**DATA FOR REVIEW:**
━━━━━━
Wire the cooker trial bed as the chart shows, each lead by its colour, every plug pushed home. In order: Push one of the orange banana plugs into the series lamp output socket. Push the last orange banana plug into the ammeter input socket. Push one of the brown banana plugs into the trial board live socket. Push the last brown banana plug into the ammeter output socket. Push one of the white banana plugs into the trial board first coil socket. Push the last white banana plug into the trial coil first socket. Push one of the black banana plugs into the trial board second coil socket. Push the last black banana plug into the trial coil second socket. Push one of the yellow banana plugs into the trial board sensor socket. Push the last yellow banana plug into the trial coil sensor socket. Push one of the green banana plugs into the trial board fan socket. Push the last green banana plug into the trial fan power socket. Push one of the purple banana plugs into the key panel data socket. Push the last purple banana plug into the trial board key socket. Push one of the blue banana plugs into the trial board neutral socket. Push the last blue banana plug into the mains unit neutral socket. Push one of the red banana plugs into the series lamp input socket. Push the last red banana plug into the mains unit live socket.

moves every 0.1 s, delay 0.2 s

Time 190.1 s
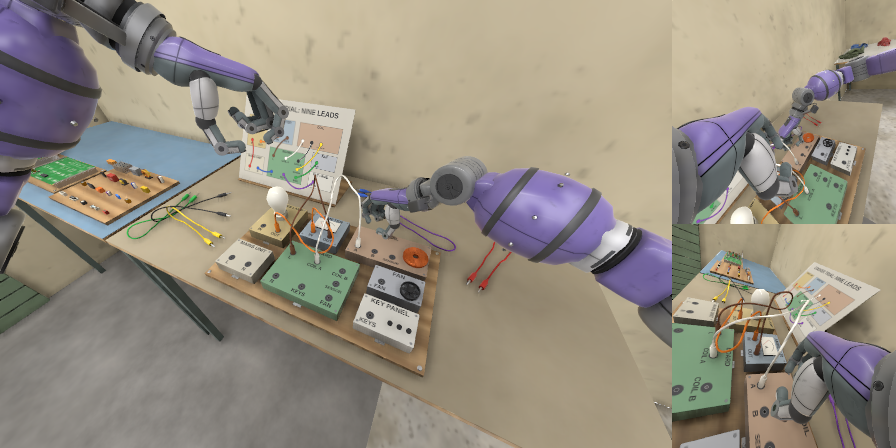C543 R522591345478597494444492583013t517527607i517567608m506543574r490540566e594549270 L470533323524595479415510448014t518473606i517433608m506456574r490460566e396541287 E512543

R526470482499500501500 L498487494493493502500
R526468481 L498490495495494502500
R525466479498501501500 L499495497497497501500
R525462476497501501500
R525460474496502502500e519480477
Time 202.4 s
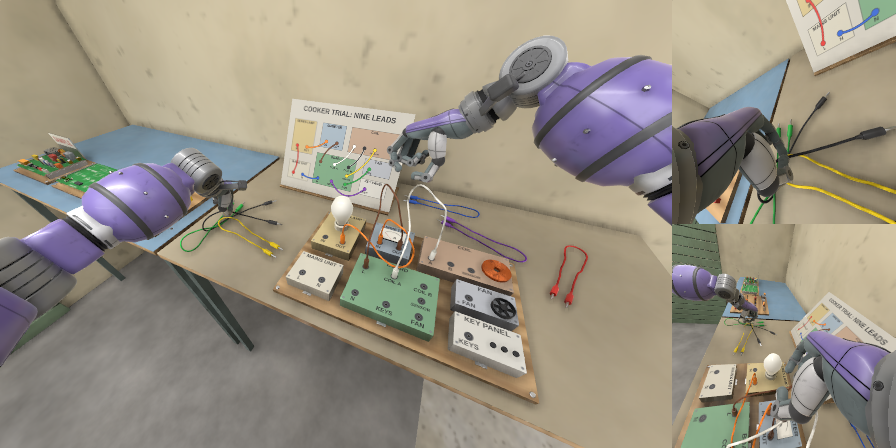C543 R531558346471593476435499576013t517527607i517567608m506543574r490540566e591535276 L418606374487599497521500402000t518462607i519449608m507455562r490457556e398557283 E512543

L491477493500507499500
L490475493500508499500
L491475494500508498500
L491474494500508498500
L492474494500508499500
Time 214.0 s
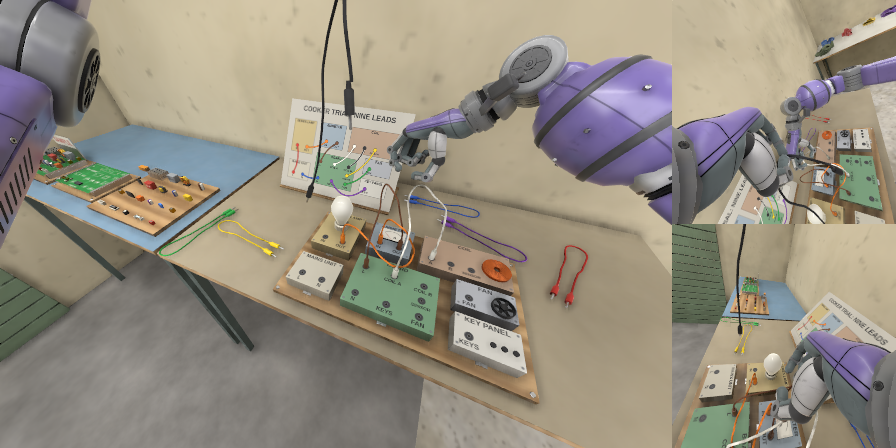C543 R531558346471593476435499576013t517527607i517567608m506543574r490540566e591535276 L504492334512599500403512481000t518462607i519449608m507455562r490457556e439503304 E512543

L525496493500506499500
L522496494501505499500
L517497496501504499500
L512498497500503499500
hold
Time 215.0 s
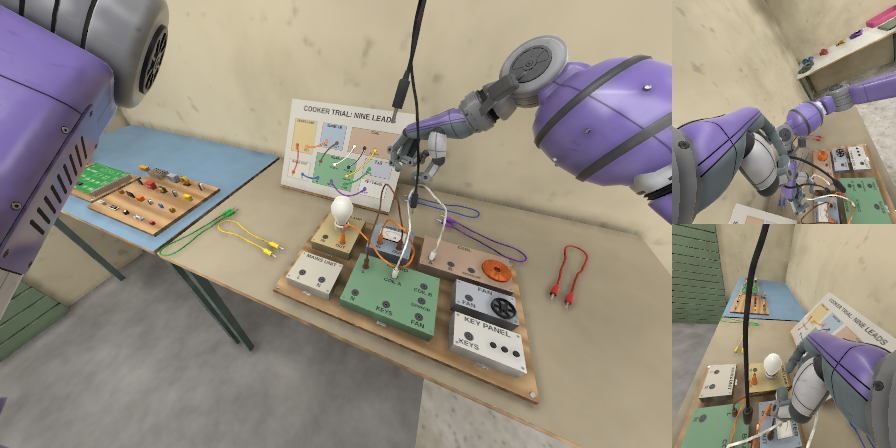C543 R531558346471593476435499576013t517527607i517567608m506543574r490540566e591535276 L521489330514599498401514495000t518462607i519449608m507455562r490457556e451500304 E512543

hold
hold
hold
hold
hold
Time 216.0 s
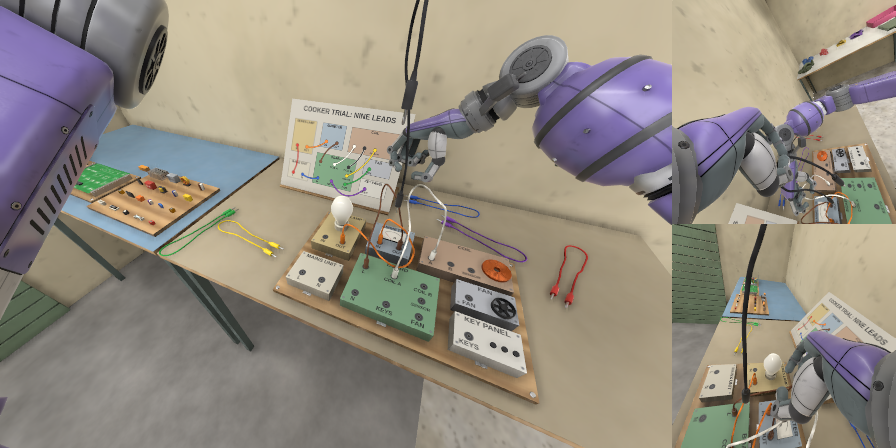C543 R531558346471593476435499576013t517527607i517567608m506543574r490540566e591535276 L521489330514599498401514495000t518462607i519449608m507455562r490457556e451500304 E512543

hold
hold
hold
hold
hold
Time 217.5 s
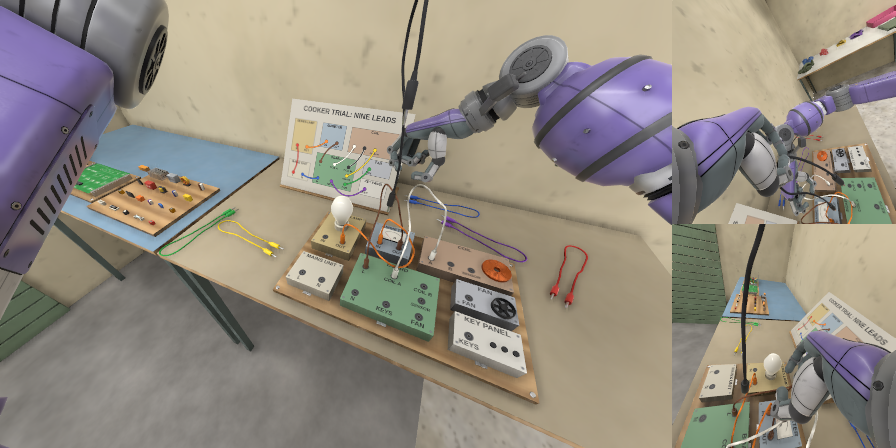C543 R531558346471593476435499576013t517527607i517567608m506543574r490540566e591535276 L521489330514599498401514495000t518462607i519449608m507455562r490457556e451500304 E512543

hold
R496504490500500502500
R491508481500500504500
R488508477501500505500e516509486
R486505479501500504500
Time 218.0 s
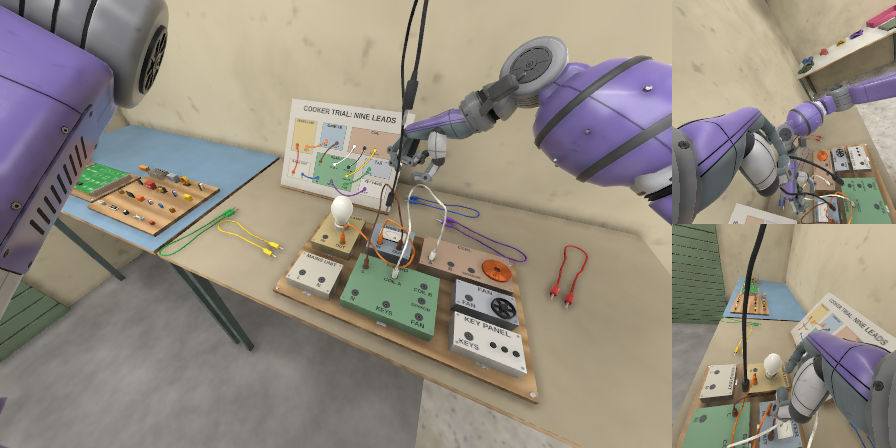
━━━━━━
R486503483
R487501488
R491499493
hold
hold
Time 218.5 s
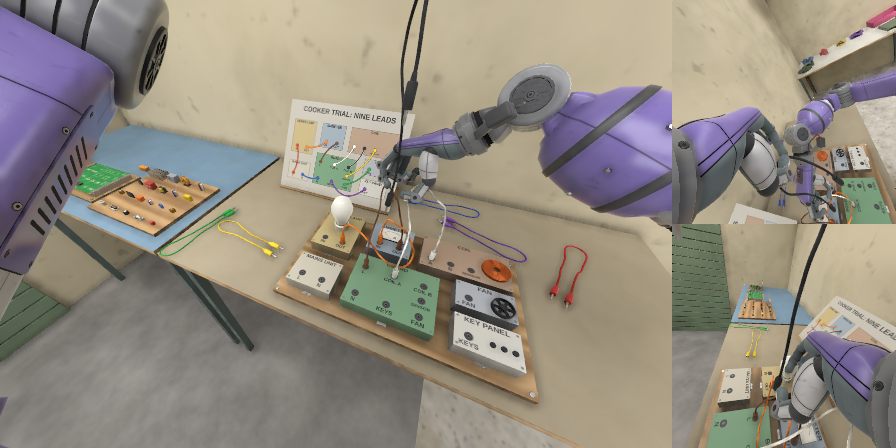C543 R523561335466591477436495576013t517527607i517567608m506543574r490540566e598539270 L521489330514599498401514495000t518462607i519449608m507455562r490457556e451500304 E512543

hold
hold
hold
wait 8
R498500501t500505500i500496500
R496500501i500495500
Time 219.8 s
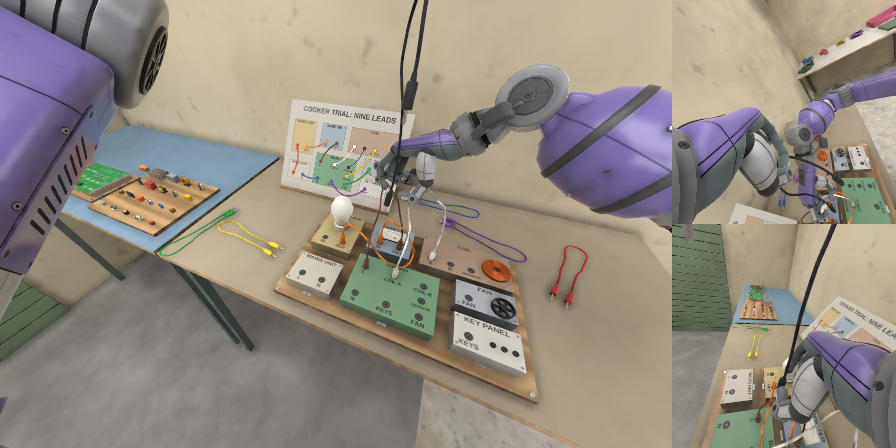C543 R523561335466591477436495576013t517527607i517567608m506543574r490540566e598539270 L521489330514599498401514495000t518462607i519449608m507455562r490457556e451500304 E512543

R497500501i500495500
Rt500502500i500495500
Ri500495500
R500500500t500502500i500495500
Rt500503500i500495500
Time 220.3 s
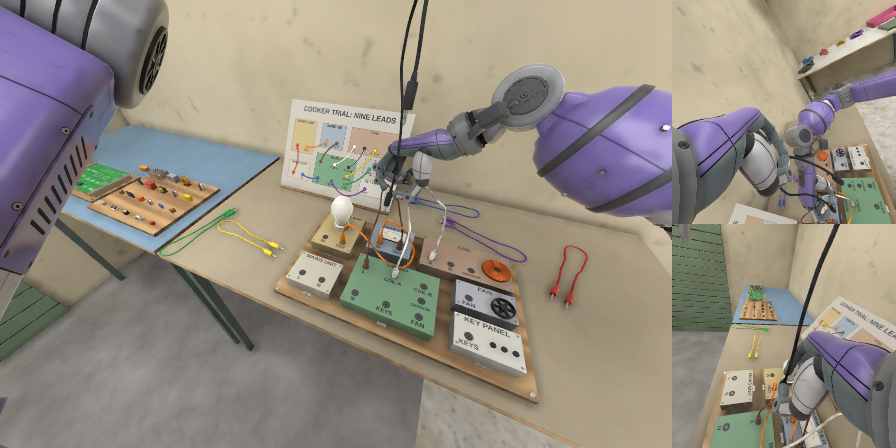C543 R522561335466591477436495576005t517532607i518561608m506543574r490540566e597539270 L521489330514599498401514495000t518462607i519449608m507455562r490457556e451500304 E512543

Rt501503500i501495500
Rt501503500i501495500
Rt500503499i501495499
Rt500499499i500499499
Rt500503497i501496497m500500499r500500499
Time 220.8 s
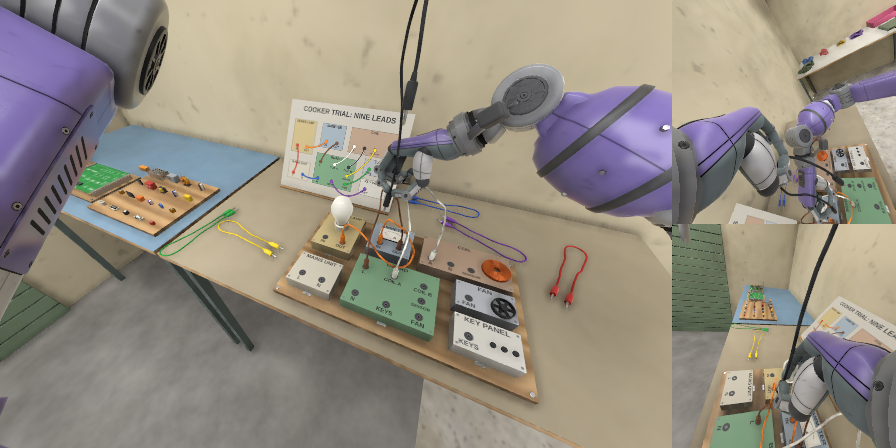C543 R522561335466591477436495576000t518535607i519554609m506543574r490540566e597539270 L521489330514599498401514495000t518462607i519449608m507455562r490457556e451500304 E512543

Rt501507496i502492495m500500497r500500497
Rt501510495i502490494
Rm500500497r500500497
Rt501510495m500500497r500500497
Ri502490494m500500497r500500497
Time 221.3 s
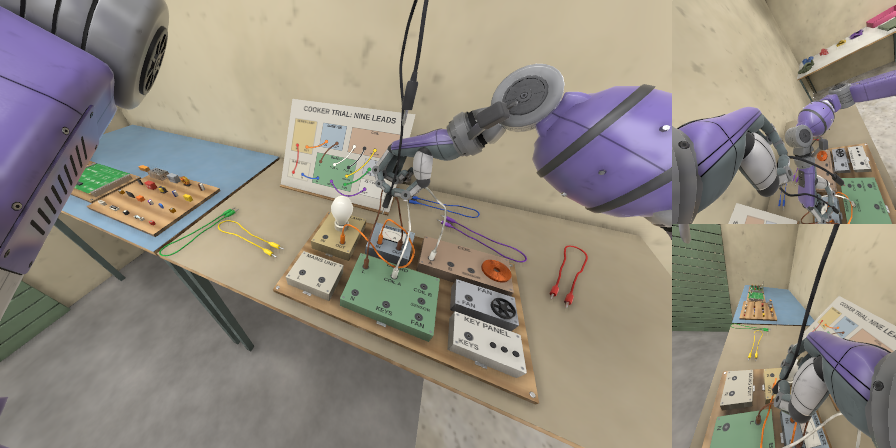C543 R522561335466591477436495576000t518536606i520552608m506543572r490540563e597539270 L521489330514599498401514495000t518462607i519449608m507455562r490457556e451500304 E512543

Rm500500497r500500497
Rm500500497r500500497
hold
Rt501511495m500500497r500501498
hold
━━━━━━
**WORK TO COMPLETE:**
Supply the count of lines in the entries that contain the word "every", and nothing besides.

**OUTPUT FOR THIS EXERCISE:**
2